On its facts, the issue before us is quite like the situation in Kuhn v. Princess Lida of Thurn & Taxis, 3 Cir., 119 F.2d 704. The governing principle of that opinion as stated by Judge Jones for the court, 119 F.2d at page 706, is that, “An incorrect conclusion by a trial court qualifies as a ‘clearly erroneous’ finding, for the correction whereof on appeal Rule 52(a) [Federal Rules of Civil Procedure, 28 U.S.C.A.] specifically provides.” This sound doctrine finds full support in the recent Supreme Court decision of United States v. United States Gypsum Co., 333 U.S. 364, at page 395, 68 S.Ct. 525, 542, where Mr. Justice Reed said:

“A finding is ‘clearly erroneous’ when although there is evidence to support it, the reviewing court on the entire evidence is left with the definite and firm conviction that a mistake has been committed.”

And see Ball v. Paramount Pictures et al„ 3 Cir., 169 F.2d 317.

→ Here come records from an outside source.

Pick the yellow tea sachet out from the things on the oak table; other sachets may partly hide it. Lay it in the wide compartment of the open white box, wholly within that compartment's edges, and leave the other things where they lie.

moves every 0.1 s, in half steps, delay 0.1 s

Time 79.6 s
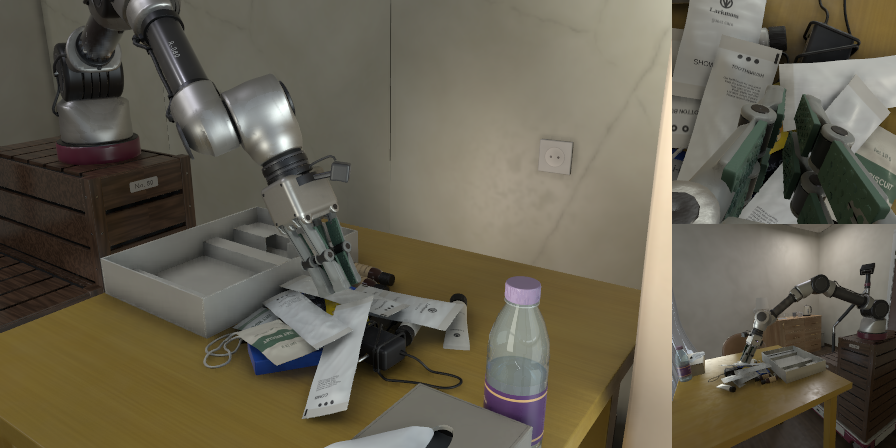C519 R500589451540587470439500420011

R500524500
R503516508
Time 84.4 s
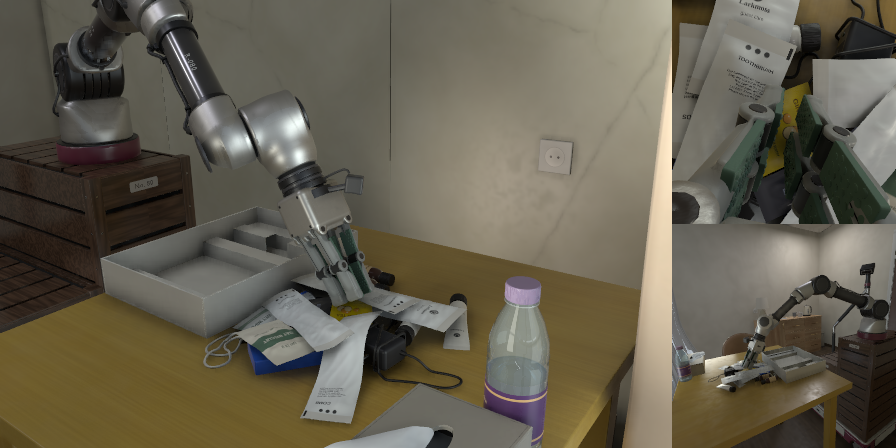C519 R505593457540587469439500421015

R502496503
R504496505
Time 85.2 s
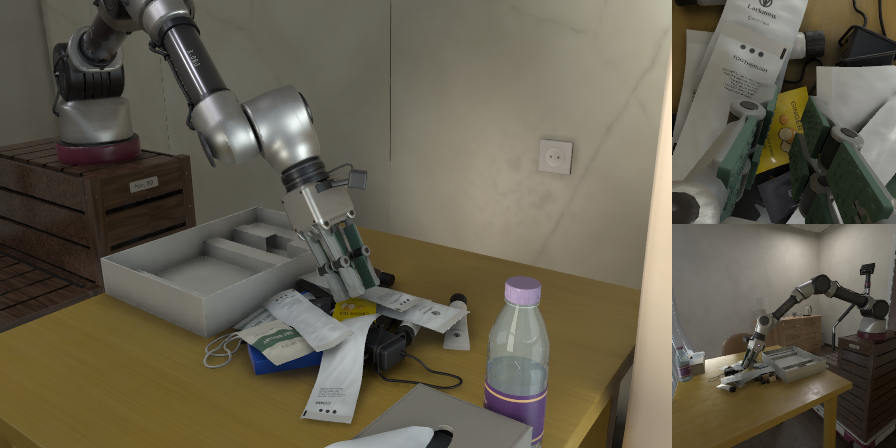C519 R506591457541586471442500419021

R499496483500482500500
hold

Here as in the Kuhn case “not only were the witnesses far apart in their estimates as to the value of the plaintiff’s services but none of them approximated the amount arrived at by the trial judge” and as in that litigation the trial court “erroneously accredited the difficulty which the plaintiff endeavored to impute to his task and * * * thereby the court unduly enhanced the value of the plaintiff’s services.” Even assuming appellees gave three or four months to the obtainment of the cer-. tificate, there is nothing in the nature of the undertaking or in what they accomplished to indicate that such extended service was necessary. The need or use for appellees’ many trips to Washington and Newark and their many conferences with appellant’s staff and officials of the War Department and Office of Production Management, is not apparent. They were offering a reputable and desirable steel manufacturing company to the government for much needed war service. Primarily what they had to do was to marshal and present the true facts fully and in the required manner so as to obtain acceptance of that plant for emergency production.

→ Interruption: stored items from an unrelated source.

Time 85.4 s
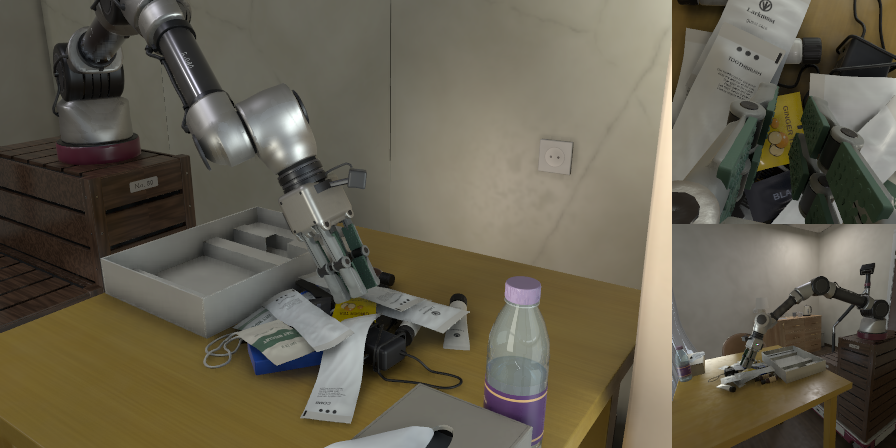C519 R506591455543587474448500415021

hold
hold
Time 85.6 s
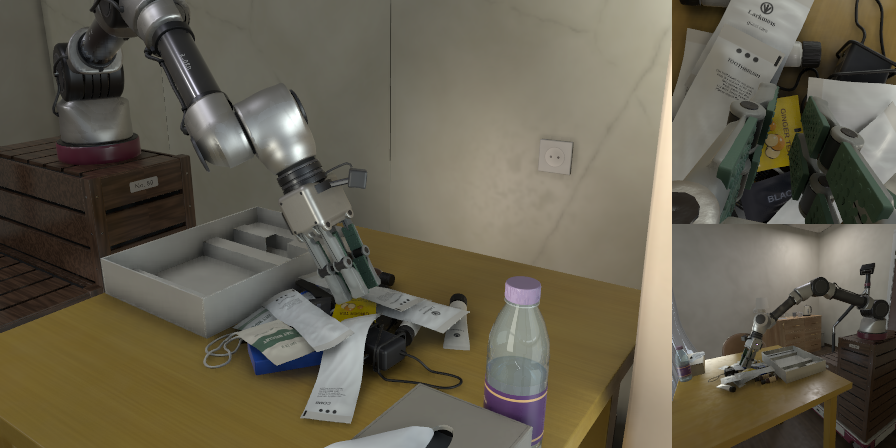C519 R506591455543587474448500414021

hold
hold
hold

We do not intend to imply that appellees should not be fairly compensated. There was no statutory prohibition against a manufacturer receiving and paying for necessary assistance in the preparation and presentation of this sort of application. Appellees rendered that assistance. They completed -the task for which they had been employed and the result they acheived was important to appellant at that time. They are entitled to payment for this, but “the compensable services cannot be extended beyond what was reasonably required.” Kuhn v. Princess Lida of Thurn & Taxis, supra, 119 F.2d at page 708. On the entire evidence we are satisfied that the finding of the court below that the fair value of appellees’ services to appellant in and about the securing of the Certificate of Necessity amounts to $45,000 is clearly erroneous. In our opinion, $15,000, which includes their expenses, is ample compensation to appellees for their services to appellant.

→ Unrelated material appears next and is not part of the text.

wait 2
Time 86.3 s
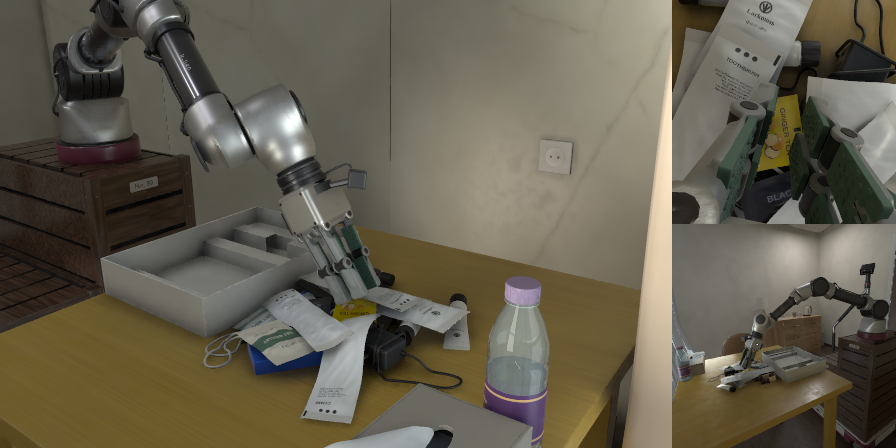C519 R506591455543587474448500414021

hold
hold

From the facts we find no justification for allowance" of interest on the compensation awarded. Heller Brothers did owe some unliquidated amount. It was not until the present suit that appellees fixed that sum at a stated figure which they named as $125,000. There was no initial demand by appellees of a reasonable sum and when they finally set a definite amount it was grossly excessive. Until the judgment of the district court of August 29, 1947, Heller Brothers Company had forcibly contended that because of lack of contractual relationship it did not owe appellees anything. In the particular circumstances appellees were at least equally at fault for the delay in payment and the compensation they are how receiving adequately takes care of any loss they may have suffered by that delay.

This view is correct under the applicable law. We are dealing with a New Jersey contract. The performance of that contract took place in the District of Columbia by the issuance of the Certificate of Necessity. The case was tried in Pennsylvania which state offers no clear-cut decision as to what law governs the allowance of interest as part of the damages for the breach of a contract where a conflict of laws is involved. Under special circumstances, not here present, Pennsylvania has applied its own law, the law of the forum, to the problem. Wood, Bacon & Co. v. Kelson, 1856, 27 Pa. 241, would appear to uphold the restatement rule (Restatement of Conflicts of Law, Sec. 418) that the law of the place of performance of the contract governs. Ratterree v. Schonhardt, 105 Pa.Super. 321, 325, 326, 161 A. 461, would appear to uphold the law of the place where the contract is made. That case relied on Clark v. Searight, 135 Pa. 173, 19 A. 941, 20 Am.St.Rep. 868. Thus it is not clear whether New Jersey, the place where the contract was made, or the District of Columbia, the place where the contract was performed, is to be looked to in prescribing the allowance of damages. Fortunately, there is no dispute between those two jurisdictions on the point. The District of Columbia law is set out in its code, Section 8, Title 17, which reads: “8. Interest on judgments for damages. — In an action to recover damages for breach of contract the judgment shall allow interest on the amount for which it is rendered from the date of the judgment only; but nothing herein shall forbid the jury, or the court, if the trial be by the court, from including interest as an element in the damages awarded, if necessary to fully compensate the plaintiff. * * * ” The decisions of New Jersey are to the same effect and “allow interest in accordance with principles of equity, in order to accomplish justice in each particular case.” Agnew Co. v. Board of Education of City of Paterson, Err. & App., 83 N.J.Eq. 49, 67, 89 A. 1046, 1054; Stout v. Sutphen, 132 N.J.Eq. 583, 590, 29 A.2d 724. In re Ebert, 136 N.J.Eq. 123, 130, 40 A.2d 805.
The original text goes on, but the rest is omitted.